Even in the computer world, sometimes the cure can be worse than the disease.
Networking Security Information Services (NSIT) learned this lesson when they discovered that the anti-virus software intended to prevent a dangerous influx of corrupted e-mails was in fact the cause of the service interruption on Thursday.
Bob Bartlett, director of Enterprise Network Services and network security director of NSIT, said NSIT diagnosed the anti-virus software as the apparent cause of the shutdown on Friday. This software has blocked approximately 1.4 million viral messages since September 2003, Bartlett said, but last week, it encountered a viral message that had not previously been processed, triggering a type of bug known as a "memory leak."
The result was that the filtering program continued to claim memory on Plaisance, the machine that allows members of the University community to read their mail.
"Eventually, so much memory was taken up that the system could no longer function, and we could not submit commands to the system to either observe the reason for the system problems or shut the system down in a way that would ensure that data was not lost," Bartlett said. "As a result, we had to handle the situation much more slowly than we would have liked."
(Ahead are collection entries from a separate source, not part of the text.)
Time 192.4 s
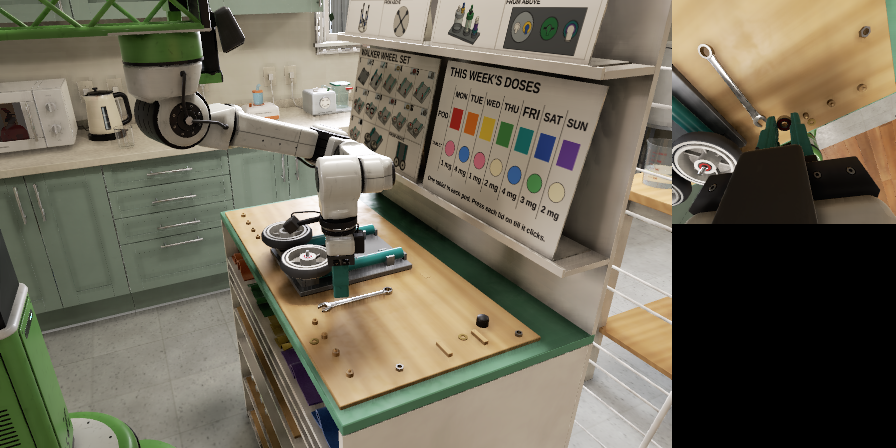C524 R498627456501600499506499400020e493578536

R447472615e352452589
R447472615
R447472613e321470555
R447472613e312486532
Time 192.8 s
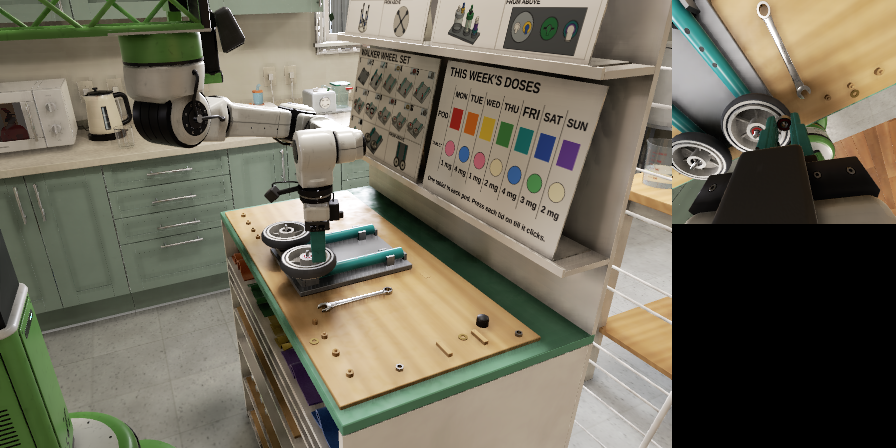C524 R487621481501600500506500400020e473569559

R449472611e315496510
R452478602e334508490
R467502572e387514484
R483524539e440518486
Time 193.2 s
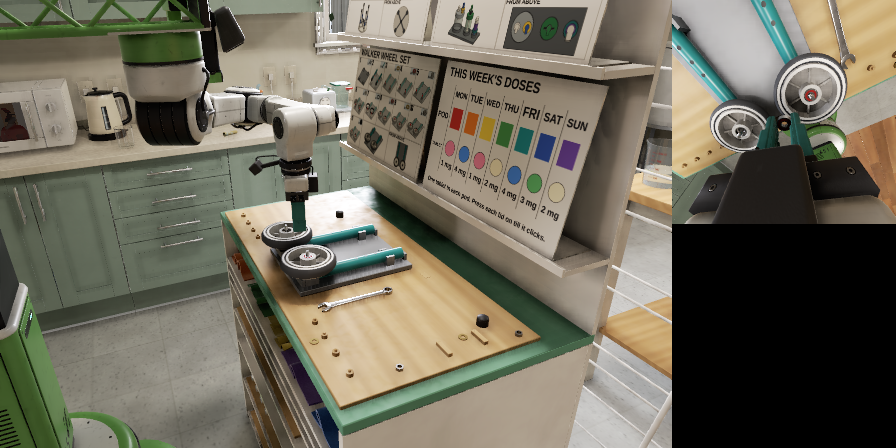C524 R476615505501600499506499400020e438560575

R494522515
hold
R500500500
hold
Due to the cautious approach taken by NSIT, the mail system became unavailable for several hours while officials and engineers worked to regain control of it. Bartlett said that no inboxes were lost and less than 30 of about 20,000 showed any indication of a problem.
Bartlett added that NSIT is taking several precautions against future service interruptions.
"First, the software that was being used has been reviewed and fixed. Second, we have been looking at other anti-virus software. And lastly, we are in the process of redesigning the mail system," said Bartlett. "In addition to an architecture designed by the systems staff, we are investigating several commercial options."
Bartlett said a vendor would install a new system on campus around March 22, which NSIT will be testing as a possible replacement for the current system. Bartlett noted that both systems are designed to minimize the potential damage from an incident like the one that occurred last Thursday.
Greg Jackson, vice president and chief information officer at NSIT, said he was not sure such incidents could be completely prevented in the future, so long as "idiots" were sending around viruses. "The clear thing we can do is learn from things like this," he said. "The question is: Do you let viruses take down the University or do you act? You most definitely act."